The advent of Victor Waddington as Dublin's first great art dealer in the modern style was another signpost, since Yeats was freed at last of the chore of selling his own work - though he appears to have been highly efficient at it. (He was always an "organised" man, as was shown even in his neat, rather natty clothes and the tidiness of his studio and his personal habits.) Official honours came, including the Legion of Honour from France: Yeats had become, almost imperceptibly, the Grand Old Man of Irish art.

The death of his wife, however, was a blow from which arguably he did not recover, yet he went on painting. To a friend he confided "I'm finished", but though that was possibly true of the private individual, the artist in him did not give up. Seemingly unable to live alone in their old apartment, he moved into Portobello Nursing Home and stayed there until his own death. He did not, however, retreat entirely from the world and even went to London for a BBC interview; he also kept a taxicab account to make his usual Dublin rounds.

An exhibition in America was a qualified failure, and then Victor Waddington decided - mainly for financial reasons - to move to London, a major loss to Irish art and to Yeats himself. His last words, on his deathbed, were "Goodbye, Anne" to his painter-niece whose hand he held. He was buried alongside Cottie in Mount Jerome, where de Valera was among the mourners.

Bruce Arnold has written what, I presume, will now be the standard life. In an epilogue, he remarks that Yeats was an uneven painter - obviously true, but then artists with a big output usually are (who is more uneven than Picasso?). He is also plainly uneasy with the often overdone stress on Yeats's so-called "Irishness", an area in which it is easy to go astray or be misunderstood. Yet it seems to me an essential element in his work, just as central in fact as Rouault's Catholicism or Chagall's Jewishness is in theirs. To deny or sidestep it is to deprive it of an entire dimension.

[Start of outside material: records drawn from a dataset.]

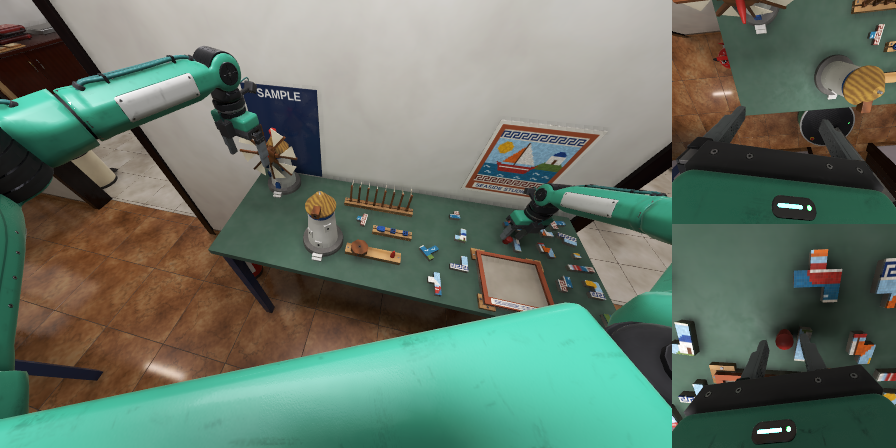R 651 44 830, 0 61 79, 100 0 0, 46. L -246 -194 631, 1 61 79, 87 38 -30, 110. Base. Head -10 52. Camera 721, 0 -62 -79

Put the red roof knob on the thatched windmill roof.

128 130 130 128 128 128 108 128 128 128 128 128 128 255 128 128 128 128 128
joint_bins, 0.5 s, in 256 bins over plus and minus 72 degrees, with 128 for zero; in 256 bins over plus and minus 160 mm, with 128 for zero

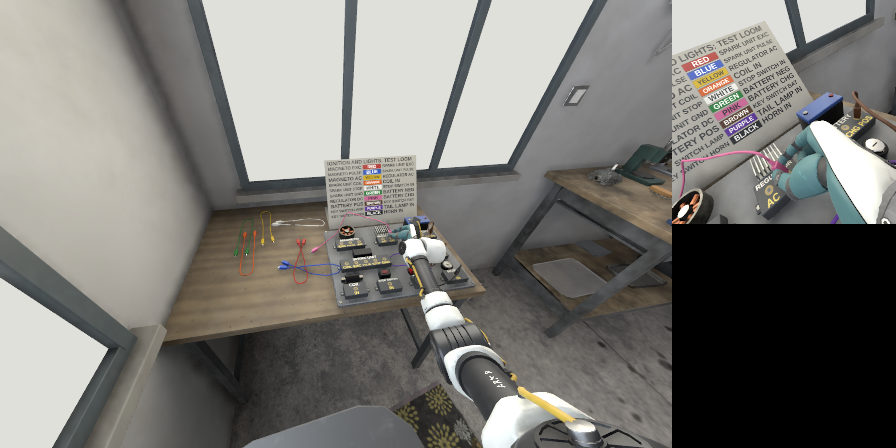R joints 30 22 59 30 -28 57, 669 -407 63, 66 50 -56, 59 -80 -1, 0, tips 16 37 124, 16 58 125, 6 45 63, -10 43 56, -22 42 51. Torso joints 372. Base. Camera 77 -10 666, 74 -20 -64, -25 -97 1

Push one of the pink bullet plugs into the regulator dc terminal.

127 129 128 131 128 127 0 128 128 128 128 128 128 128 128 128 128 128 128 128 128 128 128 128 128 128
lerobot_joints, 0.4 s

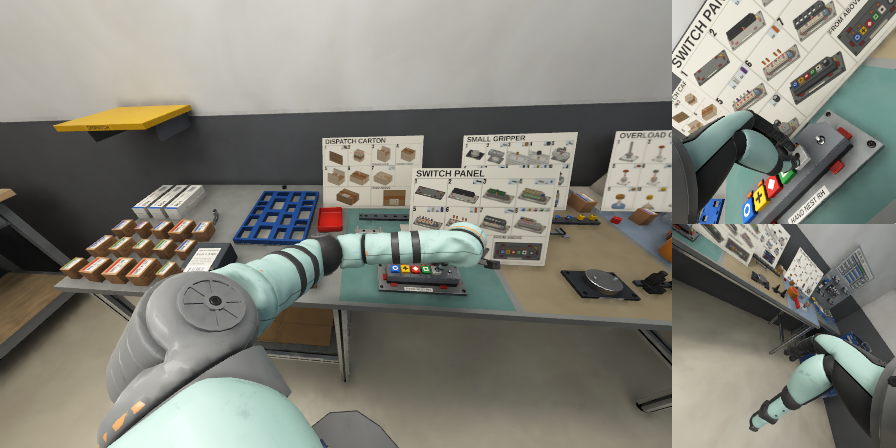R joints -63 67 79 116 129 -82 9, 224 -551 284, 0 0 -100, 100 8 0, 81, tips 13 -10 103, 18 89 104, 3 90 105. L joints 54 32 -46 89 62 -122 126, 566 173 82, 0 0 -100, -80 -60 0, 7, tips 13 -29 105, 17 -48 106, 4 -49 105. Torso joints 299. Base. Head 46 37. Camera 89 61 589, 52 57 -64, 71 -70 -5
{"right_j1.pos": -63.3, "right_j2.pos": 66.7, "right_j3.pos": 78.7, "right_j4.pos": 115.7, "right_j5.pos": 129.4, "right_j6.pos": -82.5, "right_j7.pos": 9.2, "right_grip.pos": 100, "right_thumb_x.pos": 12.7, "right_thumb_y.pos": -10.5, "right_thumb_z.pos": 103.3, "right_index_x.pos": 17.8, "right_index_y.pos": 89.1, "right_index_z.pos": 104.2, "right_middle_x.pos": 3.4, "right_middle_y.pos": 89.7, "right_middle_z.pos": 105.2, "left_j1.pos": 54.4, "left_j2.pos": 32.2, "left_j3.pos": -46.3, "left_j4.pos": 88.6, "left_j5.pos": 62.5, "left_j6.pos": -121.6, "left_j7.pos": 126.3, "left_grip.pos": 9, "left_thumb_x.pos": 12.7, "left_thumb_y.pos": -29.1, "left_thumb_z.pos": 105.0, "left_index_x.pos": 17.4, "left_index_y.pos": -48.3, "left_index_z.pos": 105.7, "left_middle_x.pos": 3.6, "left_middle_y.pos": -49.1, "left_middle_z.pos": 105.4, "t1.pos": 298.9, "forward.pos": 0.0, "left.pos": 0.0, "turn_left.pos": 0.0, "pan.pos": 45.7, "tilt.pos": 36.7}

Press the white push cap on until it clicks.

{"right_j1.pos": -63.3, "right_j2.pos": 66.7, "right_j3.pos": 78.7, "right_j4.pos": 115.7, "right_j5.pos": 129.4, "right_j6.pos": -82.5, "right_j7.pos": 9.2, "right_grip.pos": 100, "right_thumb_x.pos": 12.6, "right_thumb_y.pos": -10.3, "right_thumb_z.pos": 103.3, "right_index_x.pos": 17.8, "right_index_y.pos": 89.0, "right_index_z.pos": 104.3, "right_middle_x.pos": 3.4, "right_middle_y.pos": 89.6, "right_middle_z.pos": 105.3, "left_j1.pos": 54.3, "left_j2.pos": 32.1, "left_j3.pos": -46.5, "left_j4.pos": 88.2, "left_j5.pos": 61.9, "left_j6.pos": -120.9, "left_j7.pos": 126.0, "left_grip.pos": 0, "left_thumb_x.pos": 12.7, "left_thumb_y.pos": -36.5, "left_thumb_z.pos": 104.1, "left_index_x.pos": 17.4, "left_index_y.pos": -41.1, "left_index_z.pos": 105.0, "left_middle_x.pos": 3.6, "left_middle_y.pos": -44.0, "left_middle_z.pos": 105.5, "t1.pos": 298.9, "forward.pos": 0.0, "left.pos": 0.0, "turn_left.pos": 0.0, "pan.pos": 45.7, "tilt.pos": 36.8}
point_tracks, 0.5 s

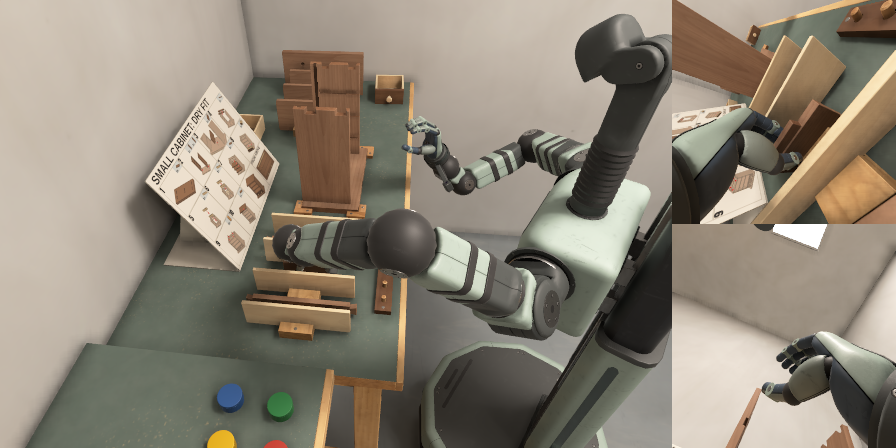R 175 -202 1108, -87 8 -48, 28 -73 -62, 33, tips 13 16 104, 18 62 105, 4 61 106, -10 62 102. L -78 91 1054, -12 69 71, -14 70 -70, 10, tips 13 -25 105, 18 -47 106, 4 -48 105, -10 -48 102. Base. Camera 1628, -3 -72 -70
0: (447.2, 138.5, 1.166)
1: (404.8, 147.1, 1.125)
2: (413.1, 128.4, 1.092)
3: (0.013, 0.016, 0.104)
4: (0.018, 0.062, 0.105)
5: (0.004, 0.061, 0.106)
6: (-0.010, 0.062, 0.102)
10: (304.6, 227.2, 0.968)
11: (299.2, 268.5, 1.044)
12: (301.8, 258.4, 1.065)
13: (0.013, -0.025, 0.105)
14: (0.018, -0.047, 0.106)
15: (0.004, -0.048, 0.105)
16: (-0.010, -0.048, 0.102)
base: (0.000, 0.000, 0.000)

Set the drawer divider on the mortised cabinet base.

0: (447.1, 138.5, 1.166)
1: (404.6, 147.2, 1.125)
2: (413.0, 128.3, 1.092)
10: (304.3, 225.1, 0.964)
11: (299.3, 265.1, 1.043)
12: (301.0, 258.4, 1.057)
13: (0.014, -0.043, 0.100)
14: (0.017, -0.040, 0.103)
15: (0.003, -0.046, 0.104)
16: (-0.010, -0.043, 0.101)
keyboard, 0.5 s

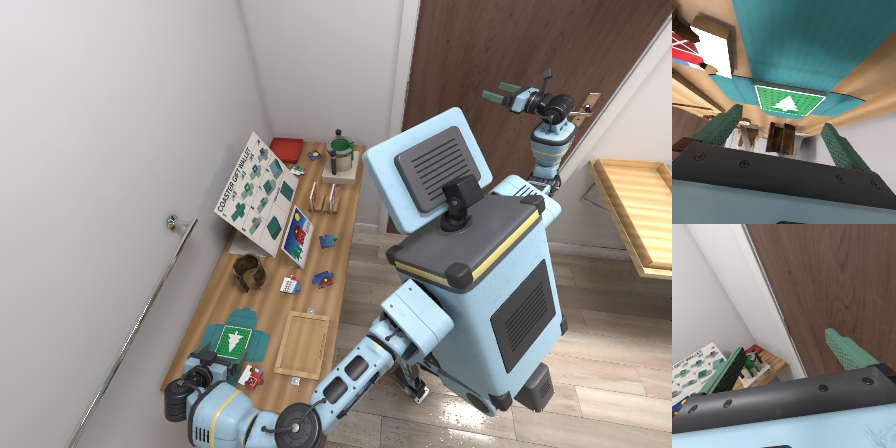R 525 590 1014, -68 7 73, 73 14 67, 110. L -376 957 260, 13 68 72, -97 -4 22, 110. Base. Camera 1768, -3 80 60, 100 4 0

Arnold is entirely right to point out that Ireland has had other excellent painters in this century (and of course still has); the fact remains that there is something special and unique about Yeats, and that he occupies a role roughly commensurate with that of his brother in Irish literature. Yeats was no cultural nationalist in the old, narrow sense, yet the fact remains that he did - among other things - give visual form to a new (and old) nation's culture, while projecting his own imaginative inner world with such elan and sensitivity. With him, modern Irish painting finally comes of age and defines itself authoritatively for the first time.

A few minor points: Seumas O'Sullivan's name is persistently mispelled "Seumus". And the words "Sinn Fein" do not (as is often claimed) mean "Ourselves Alone"; they mean simply "We Ourselves".